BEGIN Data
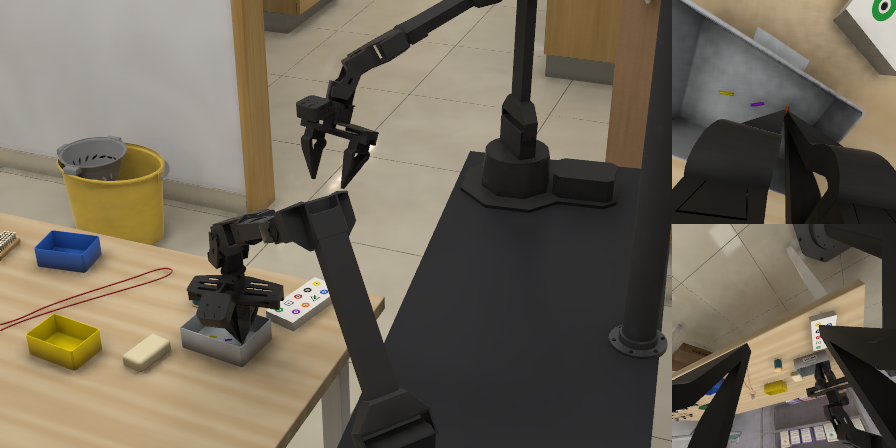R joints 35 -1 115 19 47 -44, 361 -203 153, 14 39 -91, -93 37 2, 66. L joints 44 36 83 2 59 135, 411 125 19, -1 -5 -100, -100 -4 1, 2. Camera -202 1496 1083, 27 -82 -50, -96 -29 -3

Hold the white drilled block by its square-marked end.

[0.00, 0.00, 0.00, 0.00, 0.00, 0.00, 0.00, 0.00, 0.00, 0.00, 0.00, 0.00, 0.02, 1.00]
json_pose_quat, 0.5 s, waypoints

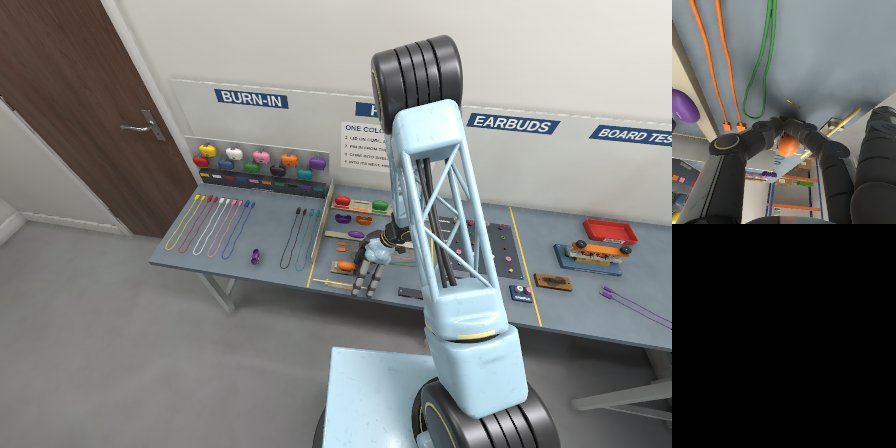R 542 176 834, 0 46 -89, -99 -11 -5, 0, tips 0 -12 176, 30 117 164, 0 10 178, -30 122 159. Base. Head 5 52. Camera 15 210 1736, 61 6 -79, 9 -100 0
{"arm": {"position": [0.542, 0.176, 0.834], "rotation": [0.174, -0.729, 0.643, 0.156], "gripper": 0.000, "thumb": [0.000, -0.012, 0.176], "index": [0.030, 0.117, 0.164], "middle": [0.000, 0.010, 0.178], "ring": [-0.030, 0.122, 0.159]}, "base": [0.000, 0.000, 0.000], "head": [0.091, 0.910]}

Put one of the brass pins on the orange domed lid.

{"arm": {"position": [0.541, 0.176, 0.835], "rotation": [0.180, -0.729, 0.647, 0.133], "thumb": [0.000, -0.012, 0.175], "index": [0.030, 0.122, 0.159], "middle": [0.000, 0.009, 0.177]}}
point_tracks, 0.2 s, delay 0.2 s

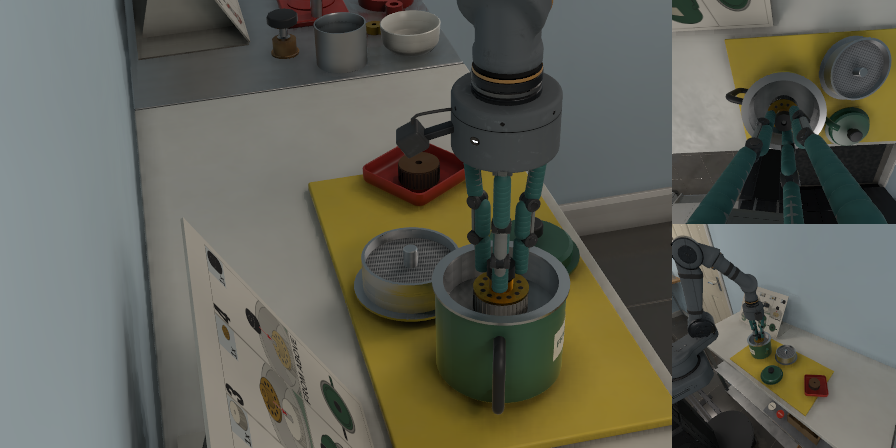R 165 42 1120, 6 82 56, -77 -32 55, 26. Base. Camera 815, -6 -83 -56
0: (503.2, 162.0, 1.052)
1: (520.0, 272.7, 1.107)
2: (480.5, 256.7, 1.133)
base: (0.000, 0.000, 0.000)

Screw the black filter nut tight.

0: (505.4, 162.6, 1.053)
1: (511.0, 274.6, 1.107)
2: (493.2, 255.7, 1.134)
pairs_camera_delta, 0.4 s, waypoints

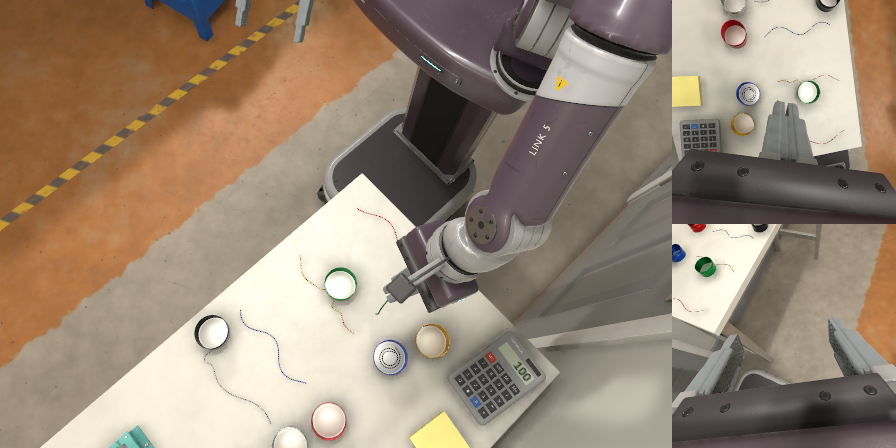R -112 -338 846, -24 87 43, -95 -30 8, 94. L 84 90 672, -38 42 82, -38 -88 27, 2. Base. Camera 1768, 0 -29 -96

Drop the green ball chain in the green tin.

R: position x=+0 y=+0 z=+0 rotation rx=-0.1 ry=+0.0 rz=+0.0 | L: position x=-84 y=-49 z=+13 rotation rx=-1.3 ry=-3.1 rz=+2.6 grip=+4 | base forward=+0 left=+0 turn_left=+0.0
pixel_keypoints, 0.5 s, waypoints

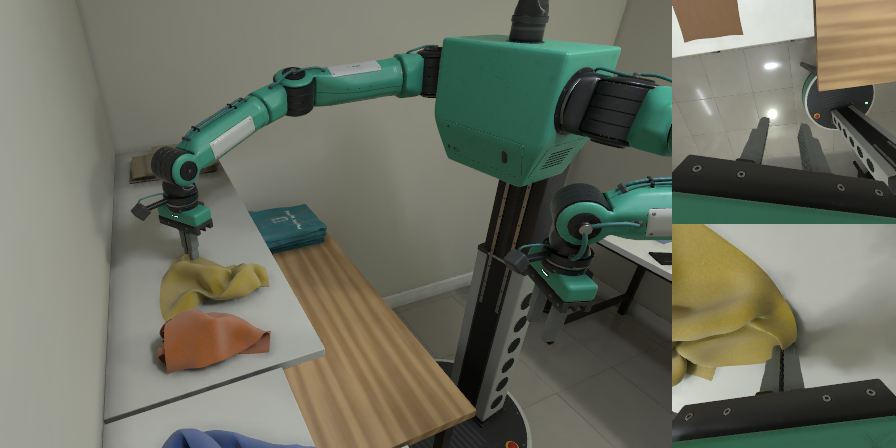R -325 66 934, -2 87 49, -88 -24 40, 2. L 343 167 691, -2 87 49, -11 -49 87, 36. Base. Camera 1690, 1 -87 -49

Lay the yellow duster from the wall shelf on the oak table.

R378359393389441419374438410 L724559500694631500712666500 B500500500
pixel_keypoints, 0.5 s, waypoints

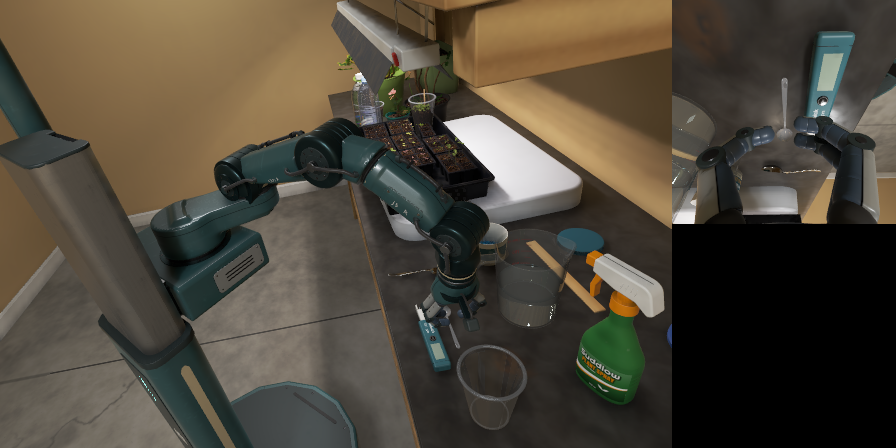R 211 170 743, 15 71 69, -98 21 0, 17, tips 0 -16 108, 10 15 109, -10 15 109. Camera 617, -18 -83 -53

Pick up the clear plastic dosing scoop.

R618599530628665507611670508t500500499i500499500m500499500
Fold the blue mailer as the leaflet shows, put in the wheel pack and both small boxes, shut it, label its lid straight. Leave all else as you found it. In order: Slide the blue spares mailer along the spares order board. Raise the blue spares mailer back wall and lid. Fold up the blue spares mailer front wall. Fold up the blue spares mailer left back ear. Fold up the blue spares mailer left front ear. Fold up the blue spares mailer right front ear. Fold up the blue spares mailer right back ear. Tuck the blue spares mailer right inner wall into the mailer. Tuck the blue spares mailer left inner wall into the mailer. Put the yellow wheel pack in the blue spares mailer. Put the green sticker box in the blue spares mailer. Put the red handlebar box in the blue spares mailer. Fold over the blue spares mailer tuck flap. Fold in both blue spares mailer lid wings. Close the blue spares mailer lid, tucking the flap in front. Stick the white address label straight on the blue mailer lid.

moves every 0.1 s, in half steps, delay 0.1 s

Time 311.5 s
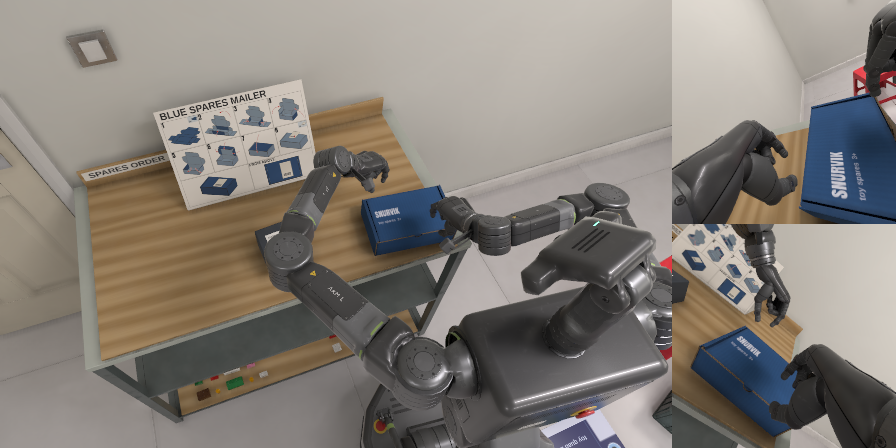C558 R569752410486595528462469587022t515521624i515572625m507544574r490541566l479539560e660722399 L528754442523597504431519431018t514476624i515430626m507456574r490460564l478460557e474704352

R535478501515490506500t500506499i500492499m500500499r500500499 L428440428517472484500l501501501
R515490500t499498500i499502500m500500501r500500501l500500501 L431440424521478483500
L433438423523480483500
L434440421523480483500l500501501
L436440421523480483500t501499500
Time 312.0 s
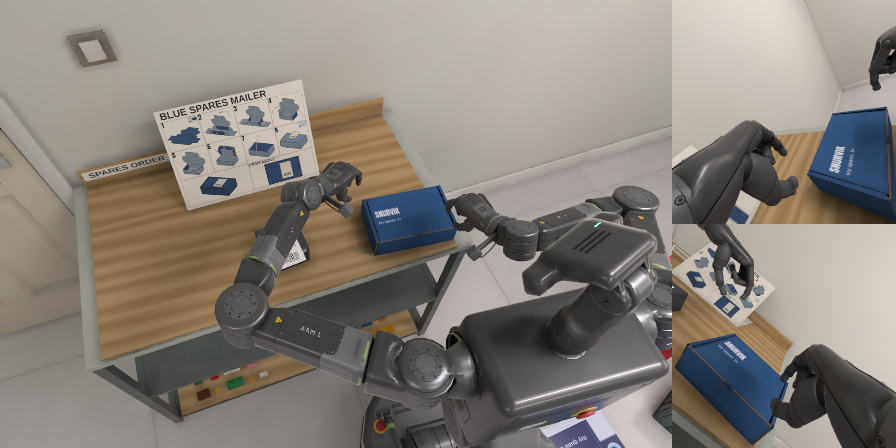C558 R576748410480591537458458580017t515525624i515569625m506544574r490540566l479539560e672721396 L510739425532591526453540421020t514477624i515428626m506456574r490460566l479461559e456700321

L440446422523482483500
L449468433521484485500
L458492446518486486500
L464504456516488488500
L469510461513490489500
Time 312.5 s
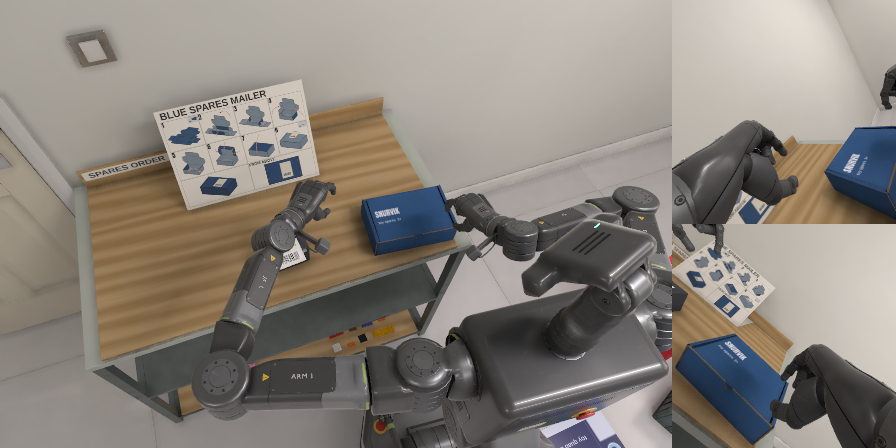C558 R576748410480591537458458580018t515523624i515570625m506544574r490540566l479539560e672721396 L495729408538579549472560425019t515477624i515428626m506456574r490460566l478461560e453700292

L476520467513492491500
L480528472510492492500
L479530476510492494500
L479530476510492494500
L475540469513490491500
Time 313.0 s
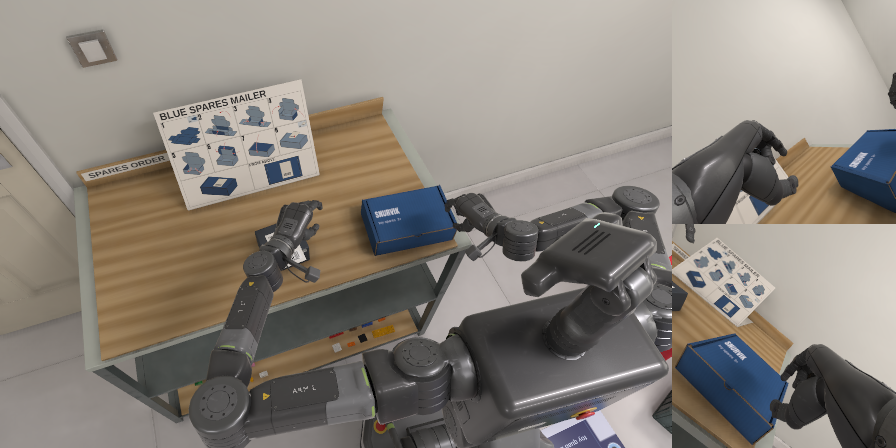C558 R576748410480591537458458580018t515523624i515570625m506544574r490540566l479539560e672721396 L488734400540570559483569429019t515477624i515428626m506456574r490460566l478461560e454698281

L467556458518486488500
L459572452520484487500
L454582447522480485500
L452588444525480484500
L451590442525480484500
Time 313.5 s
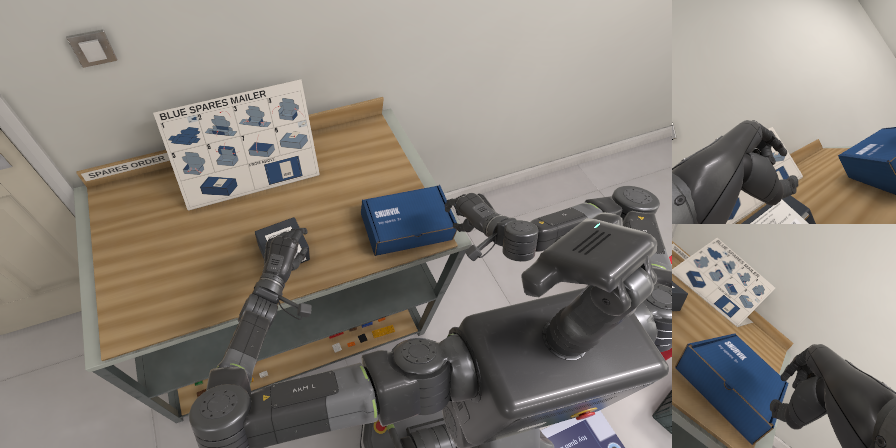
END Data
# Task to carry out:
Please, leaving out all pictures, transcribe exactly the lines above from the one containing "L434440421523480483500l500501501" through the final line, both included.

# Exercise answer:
L434440421523480483500l500501501
L436440421523480483500t501499500
Time 312.0 s
C558 R576748410480591537458458580017t515525624i515569625m506544574r490540566l479539560e672721396 L510739425532591526453540421020t514477624i515428626m506456574r490460566l479461559e456700321

L440446422523482483500
L449468433521484485500
L458492446518486486500
L464504456516488488500
L469510461513490489500
Time 312.5 s
C558 R576748410480591537458458580018t515523624i515570625m506544574r490540566l479539560e672721396 L495729408538579549472560425019t515477624i515428626m506456574r490460566l478461560e453700292

L476520467513492491500
L480528472510492492500
L479530476510492494500
L479530476510492494500
L475540469513490491500
Time 313.0 s
C558 R576748410480591537458458580018t515523624i515570625m506544574r490540566l479539560e672721396 L488734400540570559483569429019t515477624i515428626m506456574r490460566l478461560e454698281

L467556458518486488500
L459572452520484487500
L454582447522480485500
L452588444525480484500
L451590442525480484500
Time 313.5 s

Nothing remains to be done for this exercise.